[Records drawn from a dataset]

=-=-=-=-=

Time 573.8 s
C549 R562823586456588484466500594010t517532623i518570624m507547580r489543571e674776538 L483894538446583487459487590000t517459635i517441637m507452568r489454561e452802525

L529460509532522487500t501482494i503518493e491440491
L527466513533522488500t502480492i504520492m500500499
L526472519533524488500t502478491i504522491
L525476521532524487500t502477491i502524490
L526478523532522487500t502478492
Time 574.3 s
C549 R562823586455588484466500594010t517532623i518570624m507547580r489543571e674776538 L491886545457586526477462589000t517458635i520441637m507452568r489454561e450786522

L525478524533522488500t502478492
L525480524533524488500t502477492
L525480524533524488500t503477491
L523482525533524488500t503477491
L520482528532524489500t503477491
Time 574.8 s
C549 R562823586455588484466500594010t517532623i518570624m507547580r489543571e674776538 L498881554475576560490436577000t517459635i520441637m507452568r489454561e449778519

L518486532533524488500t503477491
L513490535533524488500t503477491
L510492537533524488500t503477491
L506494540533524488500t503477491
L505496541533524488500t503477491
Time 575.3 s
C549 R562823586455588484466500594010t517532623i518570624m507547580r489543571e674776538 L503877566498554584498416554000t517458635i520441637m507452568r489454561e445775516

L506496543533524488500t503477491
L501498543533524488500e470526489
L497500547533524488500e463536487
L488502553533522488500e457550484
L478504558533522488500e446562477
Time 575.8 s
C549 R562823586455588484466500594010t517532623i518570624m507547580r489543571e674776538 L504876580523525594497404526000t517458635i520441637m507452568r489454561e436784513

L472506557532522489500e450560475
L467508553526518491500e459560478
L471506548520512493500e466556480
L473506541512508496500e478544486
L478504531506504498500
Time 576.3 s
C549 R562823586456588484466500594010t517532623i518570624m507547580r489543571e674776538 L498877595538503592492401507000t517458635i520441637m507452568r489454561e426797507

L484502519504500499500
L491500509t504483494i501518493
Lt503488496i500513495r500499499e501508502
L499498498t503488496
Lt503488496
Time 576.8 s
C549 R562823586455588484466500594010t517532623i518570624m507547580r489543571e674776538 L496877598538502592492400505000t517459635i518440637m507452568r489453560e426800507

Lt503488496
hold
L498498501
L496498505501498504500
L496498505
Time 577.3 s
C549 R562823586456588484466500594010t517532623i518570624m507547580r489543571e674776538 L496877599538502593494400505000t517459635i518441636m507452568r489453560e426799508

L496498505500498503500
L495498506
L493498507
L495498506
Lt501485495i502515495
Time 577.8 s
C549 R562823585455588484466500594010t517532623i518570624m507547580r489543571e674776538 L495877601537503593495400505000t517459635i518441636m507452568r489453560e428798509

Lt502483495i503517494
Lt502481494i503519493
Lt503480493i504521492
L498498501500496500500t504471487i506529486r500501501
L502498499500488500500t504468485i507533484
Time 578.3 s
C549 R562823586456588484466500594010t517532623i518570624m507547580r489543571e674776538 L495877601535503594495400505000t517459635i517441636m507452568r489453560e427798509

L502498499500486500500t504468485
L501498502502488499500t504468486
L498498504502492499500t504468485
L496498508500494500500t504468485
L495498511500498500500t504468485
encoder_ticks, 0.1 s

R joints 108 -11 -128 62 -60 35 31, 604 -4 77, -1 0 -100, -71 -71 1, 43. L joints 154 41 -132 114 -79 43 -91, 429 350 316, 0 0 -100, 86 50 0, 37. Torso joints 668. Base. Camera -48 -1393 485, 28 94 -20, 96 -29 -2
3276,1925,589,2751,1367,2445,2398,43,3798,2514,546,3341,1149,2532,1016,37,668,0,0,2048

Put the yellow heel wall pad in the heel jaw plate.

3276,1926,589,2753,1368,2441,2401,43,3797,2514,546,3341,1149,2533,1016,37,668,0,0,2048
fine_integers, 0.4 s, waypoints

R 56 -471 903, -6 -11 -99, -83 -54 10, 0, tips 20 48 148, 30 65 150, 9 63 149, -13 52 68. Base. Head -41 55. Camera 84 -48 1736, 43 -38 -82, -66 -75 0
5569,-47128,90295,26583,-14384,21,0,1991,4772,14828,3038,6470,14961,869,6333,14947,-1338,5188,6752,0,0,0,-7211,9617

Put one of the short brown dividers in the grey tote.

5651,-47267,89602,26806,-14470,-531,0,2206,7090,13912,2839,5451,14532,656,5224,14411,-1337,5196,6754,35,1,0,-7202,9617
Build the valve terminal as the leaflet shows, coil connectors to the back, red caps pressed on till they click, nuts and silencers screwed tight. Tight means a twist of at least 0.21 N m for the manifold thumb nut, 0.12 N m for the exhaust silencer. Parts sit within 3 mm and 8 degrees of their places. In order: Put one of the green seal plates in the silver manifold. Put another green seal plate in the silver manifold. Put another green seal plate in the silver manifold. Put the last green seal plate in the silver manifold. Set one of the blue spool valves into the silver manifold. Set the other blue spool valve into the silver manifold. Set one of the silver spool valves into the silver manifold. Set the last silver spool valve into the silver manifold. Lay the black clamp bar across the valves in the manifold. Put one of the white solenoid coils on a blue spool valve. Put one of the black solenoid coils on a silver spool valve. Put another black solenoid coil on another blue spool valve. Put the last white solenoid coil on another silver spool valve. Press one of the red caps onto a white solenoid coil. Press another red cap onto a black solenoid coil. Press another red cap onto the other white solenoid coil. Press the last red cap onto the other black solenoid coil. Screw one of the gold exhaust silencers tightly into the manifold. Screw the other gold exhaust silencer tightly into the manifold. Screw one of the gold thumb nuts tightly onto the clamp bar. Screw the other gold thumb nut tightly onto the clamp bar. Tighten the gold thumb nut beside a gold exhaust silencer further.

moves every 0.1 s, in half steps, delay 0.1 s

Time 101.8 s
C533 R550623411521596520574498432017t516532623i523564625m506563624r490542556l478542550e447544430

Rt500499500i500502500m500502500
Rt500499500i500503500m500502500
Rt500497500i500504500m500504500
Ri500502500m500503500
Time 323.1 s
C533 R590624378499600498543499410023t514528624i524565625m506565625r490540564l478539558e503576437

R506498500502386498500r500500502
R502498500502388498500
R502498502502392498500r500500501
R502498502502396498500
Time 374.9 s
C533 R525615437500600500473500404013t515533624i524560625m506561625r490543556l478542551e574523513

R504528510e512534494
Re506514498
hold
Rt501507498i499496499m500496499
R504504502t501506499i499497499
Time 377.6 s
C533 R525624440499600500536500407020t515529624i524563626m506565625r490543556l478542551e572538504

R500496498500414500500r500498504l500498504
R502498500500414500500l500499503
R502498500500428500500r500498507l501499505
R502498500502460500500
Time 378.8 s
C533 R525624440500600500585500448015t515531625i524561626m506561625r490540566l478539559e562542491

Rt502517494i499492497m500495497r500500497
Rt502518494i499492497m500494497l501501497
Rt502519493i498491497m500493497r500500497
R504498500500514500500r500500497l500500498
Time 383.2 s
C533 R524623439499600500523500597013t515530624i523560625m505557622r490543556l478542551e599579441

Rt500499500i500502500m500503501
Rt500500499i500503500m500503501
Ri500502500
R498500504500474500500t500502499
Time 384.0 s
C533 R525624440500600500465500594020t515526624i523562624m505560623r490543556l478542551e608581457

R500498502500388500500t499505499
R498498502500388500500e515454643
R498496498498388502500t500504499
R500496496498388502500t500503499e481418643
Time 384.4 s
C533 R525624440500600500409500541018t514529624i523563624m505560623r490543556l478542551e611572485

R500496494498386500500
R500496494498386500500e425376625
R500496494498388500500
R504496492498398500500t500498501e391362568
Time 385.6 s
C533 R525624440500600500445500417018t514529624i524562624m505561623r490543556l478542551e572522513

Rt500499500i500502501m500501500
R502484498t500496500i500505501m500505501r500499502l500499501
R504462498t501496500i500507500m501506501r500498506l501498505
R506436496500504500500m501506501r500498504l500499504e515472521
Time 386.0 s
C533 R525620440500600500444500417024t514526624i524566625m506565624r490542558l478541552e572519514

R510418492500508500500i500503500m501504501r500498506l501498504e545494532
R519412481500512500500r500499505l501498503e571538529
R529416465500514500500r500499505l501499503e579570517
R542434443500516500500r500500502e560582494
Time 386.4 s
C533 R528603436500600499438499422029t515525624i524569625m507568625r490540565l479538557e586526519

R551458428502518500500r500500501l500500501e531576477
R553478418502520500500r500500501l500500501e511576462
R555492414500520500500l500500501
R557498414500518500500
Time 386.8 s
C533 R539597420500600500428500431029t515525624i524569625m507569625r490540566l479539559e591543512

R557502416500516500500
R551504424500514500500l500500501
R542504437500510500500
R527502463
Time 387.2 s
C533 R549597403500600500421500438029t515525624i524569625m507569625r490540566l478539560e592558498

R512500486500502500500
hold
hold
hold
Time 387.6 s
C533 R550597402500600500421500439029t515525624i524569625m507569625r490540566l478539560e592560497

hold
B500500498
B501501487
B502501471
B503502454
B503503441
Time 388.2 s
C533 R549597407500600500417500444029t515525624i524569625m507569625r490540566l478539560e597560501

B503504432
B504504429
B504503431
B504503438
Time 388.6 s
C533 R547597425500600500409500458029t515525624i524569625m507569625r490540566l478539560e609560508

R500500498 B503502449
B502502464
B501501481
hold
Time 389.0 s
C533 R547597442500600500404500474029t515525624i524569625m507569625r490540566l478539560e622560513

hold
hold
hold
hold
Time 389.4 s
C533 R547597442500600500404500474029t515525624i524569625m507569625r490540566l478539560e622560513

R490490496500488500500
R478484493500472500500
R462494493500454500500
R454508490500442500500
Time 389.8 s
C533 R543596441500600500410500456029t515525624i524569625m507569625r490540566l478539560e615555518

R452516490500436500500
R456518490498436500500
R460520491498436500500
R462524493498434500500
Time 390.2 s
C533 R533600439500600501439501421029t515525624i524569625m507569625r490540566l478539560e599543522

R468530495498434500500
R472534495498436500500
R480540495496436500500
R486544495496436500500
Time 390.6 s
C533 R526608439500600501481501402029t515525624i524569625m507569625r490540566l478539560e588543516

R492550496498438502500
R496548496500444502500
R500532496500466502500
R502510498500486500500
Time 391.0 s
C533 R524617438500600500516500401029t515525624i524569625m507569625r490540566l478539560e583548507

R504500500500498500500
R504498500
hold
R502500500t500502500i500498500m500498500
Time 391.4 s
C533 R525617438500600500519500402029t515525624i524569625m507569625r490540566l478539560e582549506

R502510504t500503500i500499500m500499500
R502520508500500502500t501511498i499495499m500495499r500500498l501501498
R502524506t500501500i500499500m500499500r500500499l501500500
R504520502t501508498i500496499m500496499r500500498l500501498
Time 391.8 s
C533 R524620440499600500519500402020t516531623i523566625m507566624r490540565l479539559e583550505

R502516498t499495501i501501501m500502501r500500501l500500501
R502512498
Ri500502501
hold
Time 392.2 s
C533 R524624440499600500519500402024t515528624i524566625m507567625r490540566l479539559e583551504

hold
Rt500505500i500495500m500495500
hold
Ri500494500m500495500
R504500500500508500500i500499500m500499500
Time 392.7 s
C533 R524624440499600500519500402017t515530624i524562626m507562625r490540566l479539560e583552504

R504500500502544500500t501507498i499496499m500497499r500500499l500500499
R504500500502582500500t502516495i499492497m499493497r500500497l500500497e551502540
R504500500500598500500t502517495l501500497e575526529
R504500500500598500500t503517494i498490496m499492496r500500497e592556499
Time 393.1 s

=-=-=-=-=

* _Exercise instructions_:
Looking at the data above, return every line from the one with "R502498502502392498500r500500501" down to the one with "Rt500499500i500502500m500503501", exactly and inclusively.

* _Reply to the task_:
R502498502502392498500r500500501
R502498502502396498500
Time 374.9 s
C533 R525615437500600500473500404013t515533624i524560625m506561625r490543556l478542551e574523513

R504528510e512534494
Re506514498
hold
Rt501507498i499496499m500496499
R504504502t501506499i499497499
Time 377.6 s
C533 R525624440499600500536500407020t515529624i524563626m506565625r490543556l478542551e572538504

R500496498500414500500r500498504l500498504
R502498500500414500500l500499503
R502498500500428500500r500498507l501499505
R502498500502460500500
Time 378.8 s
C533 R525624440500600500585500448015t515531625i524561626m506561625r490540566l478539559e562542491

Rt502517494i499492497m500495497r500500497
Rt502518494i499492497m500494497l501501497
Rt502519493i498491497m500493497r500500497
R504498500500514500500r500500497l500500498
Time 383.2 s
C533 R524623439499600500523500597013t515530624i523560625m505557622r490543556l478542551e599579441

Rt500499500i500502500m500503501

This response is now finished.